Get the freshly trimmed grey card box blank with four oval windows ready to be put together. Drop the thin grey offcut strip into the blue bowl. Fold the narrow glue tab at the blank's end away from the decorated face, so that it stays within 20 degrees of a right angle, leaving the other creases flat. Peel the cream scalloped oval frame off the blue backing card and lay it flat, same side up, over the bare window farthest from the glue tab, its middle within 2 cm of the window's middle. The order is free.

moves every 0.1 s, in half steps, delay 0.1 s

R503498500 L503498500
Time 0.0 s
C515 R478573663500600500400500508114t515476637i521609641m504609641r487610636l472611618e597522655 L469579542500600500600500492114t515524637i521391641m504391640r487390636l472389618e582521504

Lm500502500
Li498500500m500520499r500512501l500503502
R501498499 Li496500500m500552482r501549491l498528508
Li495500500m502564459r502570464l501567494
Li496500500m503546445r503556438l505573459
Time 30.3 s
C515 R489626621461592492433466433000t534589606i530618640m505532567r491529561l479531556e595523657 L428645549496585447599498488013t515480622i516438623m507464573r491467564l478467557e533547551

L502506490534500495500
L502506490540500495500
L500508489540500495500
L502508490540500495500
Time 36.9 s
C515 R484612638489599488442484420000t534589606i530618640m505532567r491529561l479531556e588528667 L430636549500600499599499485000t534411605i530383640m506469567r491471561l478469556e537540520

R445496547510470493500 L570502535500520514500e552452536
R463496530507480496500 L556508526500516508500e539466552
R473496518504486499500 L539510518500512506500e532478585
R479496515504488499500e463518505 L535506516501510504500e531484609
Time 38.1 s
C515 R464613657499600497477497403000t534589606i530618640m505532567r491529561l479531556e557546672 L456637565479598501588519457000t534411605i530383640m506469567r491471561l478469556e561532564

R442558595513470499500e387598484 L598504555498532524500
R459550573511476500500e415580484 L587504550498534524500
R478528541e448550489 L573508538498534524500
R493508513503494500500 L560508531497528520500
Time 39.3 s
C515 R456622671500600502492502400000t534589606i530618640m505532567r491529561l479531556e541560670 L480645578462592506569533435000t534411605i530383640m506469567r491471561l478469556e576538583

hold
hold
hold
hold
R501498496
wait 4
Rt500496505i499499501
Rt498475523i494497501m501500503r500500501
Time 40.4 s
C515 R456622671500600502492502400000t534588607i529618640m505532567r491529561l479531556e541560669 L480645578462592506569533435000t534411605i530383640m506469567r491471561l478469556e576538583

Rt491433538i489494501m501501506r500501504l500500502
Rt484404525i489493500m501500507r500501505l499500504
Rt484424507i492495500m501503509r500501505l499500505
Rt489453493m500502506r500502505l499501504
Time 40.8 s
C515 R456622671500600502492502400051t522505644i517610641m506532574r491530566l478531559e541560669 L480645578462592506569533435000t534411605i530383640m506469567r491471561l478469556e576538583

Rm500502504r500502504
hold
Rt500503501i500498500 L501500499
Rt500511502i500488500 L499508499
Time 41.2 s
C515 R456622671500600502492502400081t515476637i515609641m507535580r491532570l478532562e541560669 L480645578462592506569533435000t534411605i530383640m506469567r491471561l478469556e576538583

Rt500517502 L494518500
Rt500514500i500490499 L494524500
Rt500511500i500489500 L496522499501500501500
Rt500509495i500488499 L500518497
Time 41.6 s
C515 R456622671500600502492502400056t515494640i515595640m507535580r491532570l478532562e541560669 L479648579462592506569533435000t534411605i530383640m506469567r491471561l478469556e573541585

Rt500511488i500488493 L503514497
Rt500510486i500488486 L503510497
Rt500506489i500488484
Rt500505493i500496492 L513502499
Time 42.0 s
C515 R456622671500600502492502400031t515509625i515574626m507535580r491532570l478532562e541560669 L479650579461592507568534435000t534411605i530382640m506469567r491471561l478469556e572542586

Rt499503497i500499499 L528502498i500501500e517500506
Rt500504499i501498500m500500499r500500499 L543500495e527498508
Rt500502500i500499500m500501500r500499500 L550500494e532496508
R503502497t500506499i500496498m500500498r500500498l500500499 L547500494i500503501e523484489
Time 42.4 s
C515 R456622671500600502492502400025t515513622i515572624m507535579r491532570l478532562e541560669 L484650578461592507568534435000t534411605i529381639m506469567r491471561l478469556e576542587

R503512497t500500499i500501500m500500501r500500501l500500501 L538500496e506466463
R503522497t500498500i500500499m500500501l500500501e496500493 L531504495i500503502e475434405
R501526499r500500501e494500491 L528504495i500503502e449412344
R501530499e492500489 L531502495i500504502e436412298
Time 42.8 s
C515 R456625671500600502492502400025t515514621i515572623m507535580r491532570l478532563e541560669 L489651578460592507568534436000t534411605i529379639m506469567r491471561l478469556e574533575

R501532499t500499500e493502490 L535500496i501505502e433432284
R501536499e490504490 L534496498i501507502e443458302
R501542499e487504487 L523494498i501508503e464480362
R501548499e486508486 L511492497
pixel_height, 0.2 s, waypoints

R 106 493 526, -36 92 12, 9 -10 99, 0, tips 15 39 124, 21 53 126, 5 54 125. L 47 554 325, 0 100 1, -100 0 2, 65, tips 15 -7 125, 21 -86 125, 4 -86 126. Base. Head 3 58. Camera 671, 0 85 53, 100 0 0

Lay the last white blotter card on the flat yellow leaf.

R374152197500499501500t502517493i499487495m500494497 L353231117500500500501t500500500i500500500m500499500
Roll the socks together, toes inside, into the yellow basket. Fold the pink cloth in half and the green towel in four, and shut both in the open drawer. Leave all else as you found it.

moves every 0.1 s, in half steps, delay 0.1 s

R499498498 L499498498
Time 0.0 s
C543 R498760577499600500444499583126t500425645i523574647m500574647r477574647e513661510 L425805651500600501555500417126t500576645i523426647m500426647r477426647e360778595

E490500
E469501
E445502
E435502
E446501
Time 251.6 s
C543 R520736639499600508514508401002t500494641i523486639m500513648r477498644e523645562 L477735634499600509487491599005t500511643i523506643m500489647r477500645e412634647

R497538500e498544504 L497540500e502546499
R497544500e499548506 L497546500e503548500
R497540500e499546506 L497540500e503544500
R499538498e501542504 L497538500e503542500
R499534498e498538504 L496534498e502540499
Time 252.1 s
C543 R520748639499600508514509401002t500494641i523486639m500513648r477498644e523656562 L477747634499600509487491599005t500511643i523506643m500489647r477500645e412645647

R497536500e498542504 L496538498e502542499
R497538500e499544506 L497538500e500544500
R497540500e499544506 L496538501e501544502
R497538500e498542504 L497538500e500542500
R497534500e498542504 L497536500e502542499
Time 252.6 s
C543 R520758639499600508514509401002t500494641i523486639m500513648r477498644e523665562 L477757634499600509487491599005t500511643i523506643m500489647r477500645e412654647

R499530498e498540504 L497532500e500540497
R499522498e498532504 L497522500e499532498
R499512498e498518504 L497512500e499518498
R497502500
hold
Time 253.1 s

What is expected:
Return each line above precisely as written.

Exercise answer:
Get the freshly trimmed grey card box blank with four oval windows ready to be put together. Drop the thin grey offcut strip into the blue bowl. Fold the narrow glue tab at the blank's end away from the decorated face, so that it stays within 20 degrees of a right angle, leaving the other creases flat. Peel the cream scalloped oval frame off the blue backing card and lay it flat, same side up, over the bare window farthest from the glue tab, its middle within 2 cm of the window's middle. The order is free.

moves every 0.1 s, in half steps, delay 0.1 s

R503498500 L503498500
Time 0.0 s
C515 R478573663500600500400500508114t515476637i521609641m504609641r487610636l472611618e597522655 L469579542500600500600500492114t515524637i521391641m504391640r487390636l472389618e582521504

Lm500502500
Li498500500m500520499r500512501l500503502
R501498499 Li496500500m500552482r501549491l498528508
Li495500500m502564459r502570464l501567494
Li496500500m503546445r503556438l505573459
Time 30.3 s
C515 R489626621461592492433466433000t534589606i530618640m505532567r491529561l479531556e595523657 L428645549496585447599498488013t515480622i516438623m507464573r491467564l478467557e533547551

L502506490534500495500
L502506490540500495500
L500508489540500495500
L502508490540500495500
Time 36.9 s
C515 R484612638489599488442484420000t534589606i530618640m505532567r491529561l479531556e588528667 L430636549500600499599499485000t534411605i530383640m506469567r491471561l478469556e537540520

R445496547510470493500 L570502535500520514500e552452536
R463496530507480496500 L556508526500516508500e539466552
R473496518504486499500 L539510518500512506500e532478585
R479496515504488499500e463518505 L535506516501510504500e531484609
Time 38.1 s
C515 R464613657499600497477497403000t534589606i530618640m505532567r491529561l479531556e557546672 L456637565479598501588519457000t534411605i530383640m506469567r491471561l478469556e561532564

R442558595513470499500e387598484 L598504555498532524500
R459550573511476500500e415580484 L587504550498534524500
R478528541e448550489 L573508538498534524500
R493508513503494500500 L560508531497528520500
Time 39.3 s
C515 R456622671500600502492502400000t534589606i530618640m505532567r491529561l479531556e541560670 L480645578462592506569533435000t534411605i530383640m506469567r491471561l478469556e576538583

hold
hold
hold
hold
R501498496
wait 4
Rt500496505i499499501
Rt498475523i494497501m501500503r500500501
Time 40.4 s
C515 R456622671500600502492502400000t534588607i529618640m505532567r491529561l479531556e541560669 L480645578462592506569533435000t534411605i530383640m506469567r491471561l478469556e576538583

Rt491433538i489494501m501501506r500501504l500500502
Rt484404525i489493500m501500507r500501505l499500504
Rt484424507i492495500m501503509r500501505l499500505
Rt489453493m500502506r500502505l499501504
Time 40.8 s
C515 R456622671500600502492502400051t522505644i517610641m506532574r491530566l478531559e541560669 L480645578462592506569533435000t534411605i530383640m506469567r491471561l478469556e576538583

Rm500502504r500502504
hold
Rt500503501i500498500 L501500499
Rt500511502i500488500 L499508499
Time 41.2 s
C515 R456622671500600502492502400081t515476637i515609641m507535580r491532570l478532562e541560669 L480645578462592506569533435000t534411605i530383640m506469567r491471561l478469556e576538583

Rt500517502 L494518500
Rt500514500i500490499 L494524500
Rt500511500i500489500 L496522499501500501500
Rt500509495i500488499 L500518497
Time 41.6 s
C515 R456622671500600502492502400056t515494640i515595640m507535580r491532570l478532562e541560669 L479648579462592506569533435000t534411605i530383640m506469567r491471561l478469556e573541585

Rt500511488i500488493 L503514497
Rt500510486i500488486 L503510497
Rt500506489i500488484
Rt500505493i500496492 L513502499
Time 42.0 s
C515 R456622671500600502492502400031t515509625i515574626m507535580r491532570l478532562e541560669 L479650579461592507568534435000t534411605i530382640m506469567r491471561l478469556e572542586

Rt499503497i500499499 L528502498i500501500e517500506
Rt500504499i501498500m500500499r500500499 L543500495e527498508
Rt500502500i500499500m500501500r500499500 L550500494e532496508
R503502497t500506499i500496498m500500498r500500498l500500499 L547500494i500503501e523484489
Time 42.4 s
C515 R456622671500600502492502400025t515513622i515572624m507535579r491532570l478532562e541560669 L484650578461592507568534435000t534411605i529381639m506469567r491471561l478469556e576542587

R503512497t500500499i500501500m500500501r500500501l500500501 L538500496e506466463
R503522497t500498500i500500499m500500501l500500501e496500493 L531504495i500503502e475434405
R501526499r500500501e494500491 L528504495i500503502e449412344
R501530499e492500489 L531502495i500504502e436412298
Time 42.8 s
C515 R456625671500600502492502400025t515514621i515572623m507535580r491532570l478532563e541560669 L489651578460592507568534436000t534411605i529379639m506469567r491471561l478469556e574533575

R501532499t500499500e493502490 L535500496i501505502e433432284
R501536499e490504490 L534496498i501507502e443458302
R501542499e487504487 L523494498i501508503e464480362
R501548499e486508486 L511492497
pixel_height, 0.2 s, waypoints

R 106 493 526, -36 92 12, 9 -10 99, 0, tips 15 39 124, 21 53 126, 5 54 125. L 47 554 325, 0 100 1, -100 0 2, 65, tips 15 -7 125, 21 -86 125, 4 -86 126. Base. Head 3 58. Camera 671, 0 85 53, 100 0 0

Lay the last white blotter card on the flat yellow leaf.

R374152197500499501500t502517493i499487495m500494497 L353231117500500500501t500500500i500500500m500499500
Roll the socks together, toes inside, into the yellow basket. Fold the pink cloth in half and the green towel in four, and shut both in the open drawer. Leave all else as you found it.

moves every 0.1 s, in half steps, delay 0.1 s

R499498498 L499498498
Time 0.0 s
C543 R498760577499600500444499583126t500425645i523574647m500574647r477574647e513661510 L425805651500600501555500417126t500576645i523426647m500426647r477426647e360778595

E490500
E469501
E445502
E435502
E446501
Time 251.6 s
C543 R520736639499600508514508401002t500494641i523486639m500513648r477498644e523645562 L477735634499600509487491599005t500511643i523506643m500489647r477500645e412634647

R497538500e498544504 L497540500e502546499
R497544500e499548506 L497546500e503548500
R497540500e499546506 L497540500e503544500
R499538498e501542504 L497538500e503542500
R499534498e498538504 L496534498e502540499
Time 252.1 s
C543 R520748639499600508514509401002t500494641i523486639m500513648r477498644e523656562 L477747634499600509487491599005t500511643i523506643m500489647r477500645e412645647

R497536500e498542504 L496538498e502542499
R497538500e499544506 L497538500e500544500
R497540500e499544506 L496538501e501544502
R497538500e498542504 L497538500e500542500
R497534500e498542504 L497536500e502542499
Time 252.6 s
C543 R520758639499600508514509401002t500494641i523486639m500513648r477498644e523665562 L477757634499600509487491599005t500511643i523506643m500489647r477500645e412654647

R499530498e498540504 L497532500e500540497
R499522498e498532504 L497522500e499532498
R499512498e498518504 L497512500e499518498
R497502500
hold
Time 253.1 s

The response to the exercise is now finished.